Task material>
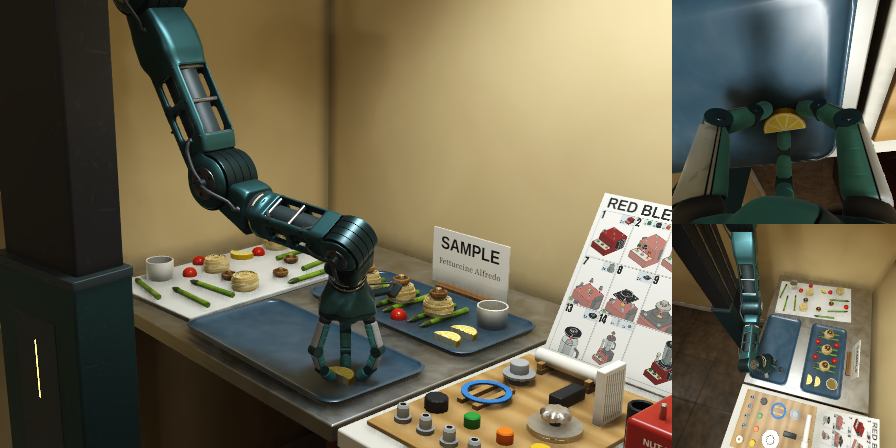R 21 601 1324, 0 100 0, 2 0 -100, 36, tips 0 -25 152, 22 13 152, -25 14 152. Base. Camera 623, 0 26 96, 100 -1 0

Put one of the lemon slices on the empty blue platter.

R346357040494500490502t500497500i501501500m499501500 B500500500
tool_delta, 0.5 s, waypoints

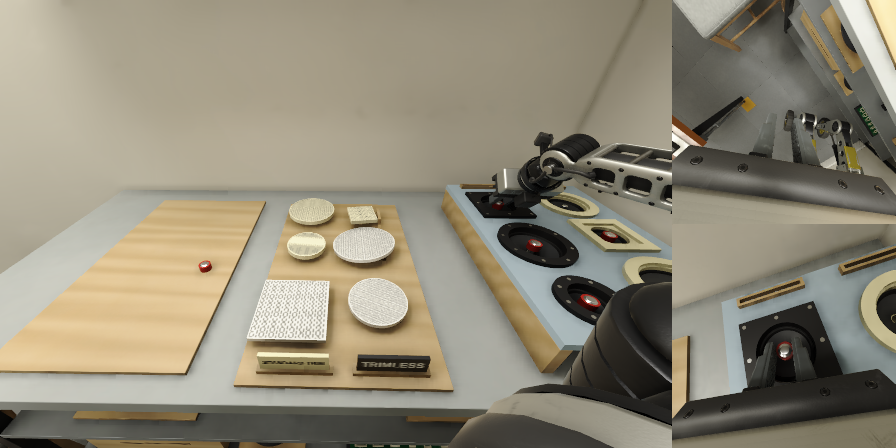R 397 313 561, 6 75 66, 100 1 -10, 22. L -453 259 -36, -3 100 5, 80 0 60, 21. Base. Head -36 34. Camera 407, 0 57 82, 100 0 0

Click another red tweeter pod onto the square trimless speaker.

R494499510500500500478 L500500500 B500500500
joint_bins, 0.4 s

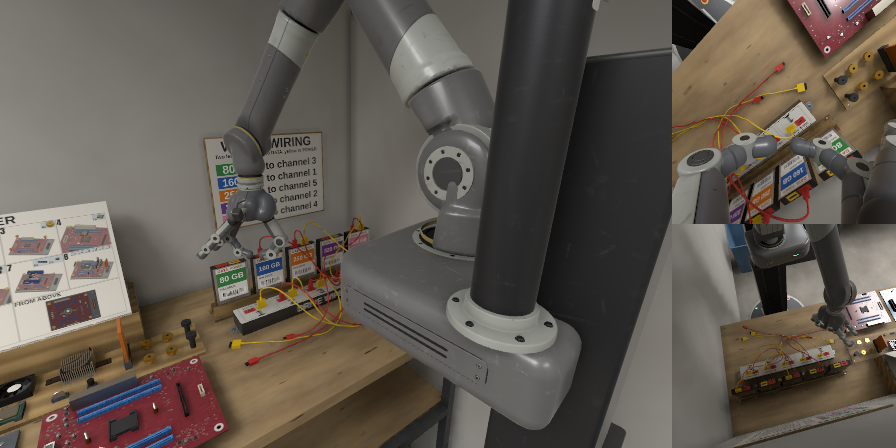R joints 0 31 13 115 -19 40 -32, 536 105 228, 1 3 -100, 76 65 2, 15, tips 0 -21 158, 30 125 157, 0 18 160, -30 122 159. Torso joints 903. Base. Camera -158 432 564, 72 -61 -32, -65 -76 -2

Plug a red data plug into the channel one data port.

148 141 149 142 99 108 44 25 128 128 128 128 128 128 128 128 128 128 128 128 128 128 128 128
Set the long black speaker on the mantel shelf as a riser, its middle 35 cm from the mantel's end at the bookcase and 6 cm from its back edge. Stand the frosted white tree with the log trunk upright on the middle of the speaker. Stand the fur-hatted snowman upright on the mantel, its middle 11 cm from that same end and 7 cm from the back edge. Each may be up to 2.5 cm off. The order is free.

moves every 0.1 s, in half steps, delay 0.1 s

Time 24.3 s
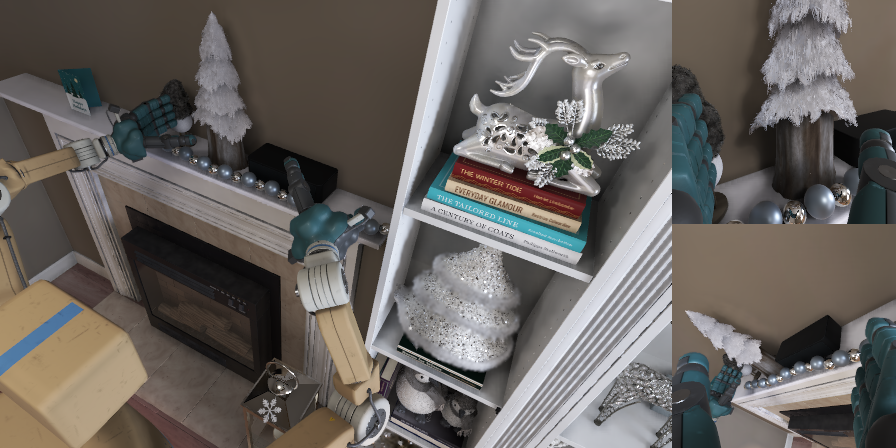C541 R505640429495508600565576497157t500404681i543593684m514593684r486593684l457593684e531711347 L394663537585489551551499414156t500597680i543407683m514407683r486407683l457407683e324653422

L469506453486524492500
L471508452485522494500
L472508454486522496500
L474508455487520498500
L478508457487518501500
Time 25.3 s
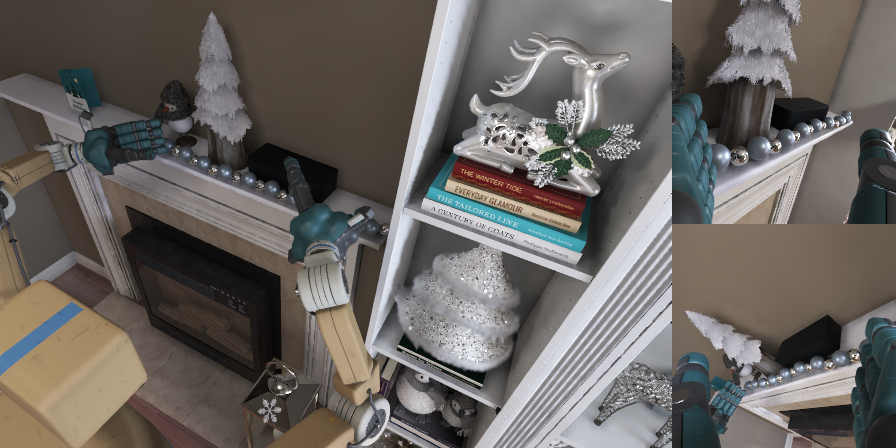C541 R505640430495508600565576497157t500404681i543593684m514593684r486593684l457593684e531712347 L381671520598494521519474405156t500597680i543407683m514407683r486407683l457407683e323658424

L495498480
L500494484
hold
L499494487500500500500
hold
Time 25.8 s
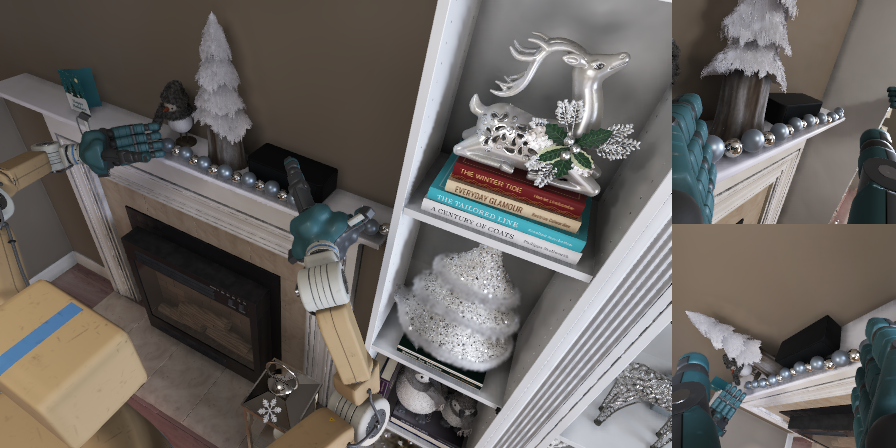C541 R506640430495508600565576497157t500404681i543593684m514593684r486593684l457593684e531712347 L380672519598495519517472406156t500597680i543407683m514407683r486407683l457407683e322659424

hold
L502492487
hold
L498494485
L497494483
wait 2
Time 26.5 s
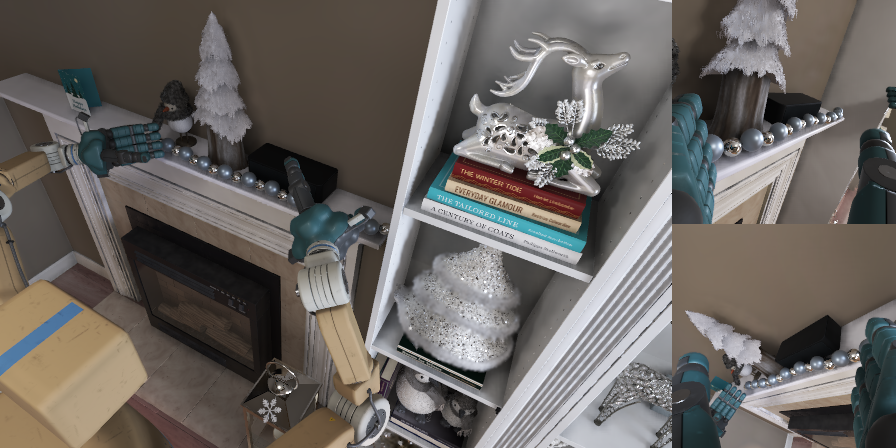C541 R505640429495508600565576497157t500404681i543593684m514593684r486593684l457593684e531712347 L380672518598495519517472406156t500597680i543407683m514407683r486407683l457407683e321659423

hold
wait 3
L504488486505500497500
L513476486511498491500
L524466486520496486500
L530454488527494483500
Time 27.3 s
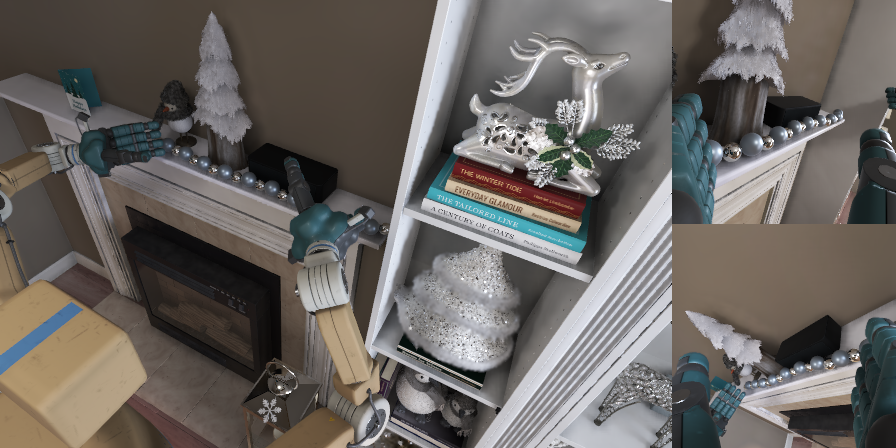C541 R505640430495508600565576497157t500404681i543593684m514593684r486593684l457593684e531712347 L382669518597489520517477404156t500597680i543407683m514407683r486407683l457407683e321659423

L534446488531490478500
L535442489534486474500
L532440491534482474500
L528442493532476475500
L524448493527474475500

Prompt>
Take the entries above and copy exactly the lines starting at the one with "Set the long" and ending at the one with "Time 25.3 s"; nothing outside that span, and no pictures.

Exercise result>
Set the long black speaker on the mantel shelf as a riser, its middle 35 cm from the mantel's end at the bookcase and 6 cm from its back edge. Stand the frosted white tree with the log trunk upright on the middle of the speaker. Stand the fur-hatted snowman upright on the mantel, its middle 11 cm from that same end and 7 cm from the back edge. Each may be up to 2.5 cm off. The order is free.

moves every 0.1 s, in half steps, delay 0.1 s

Time 24.3 s
C541 R505640429495508600565576497157t500404681i543593684m514593684r486593684l457593684e531711347 L394663537585489551551499414156t500597680i543407683m514407683r486407683l457407683e324653422

L469506453486524492500
L471508452485522494500
L472508454486522496500
L474508455487520498500
L478508457487518501500
Time 25.3 s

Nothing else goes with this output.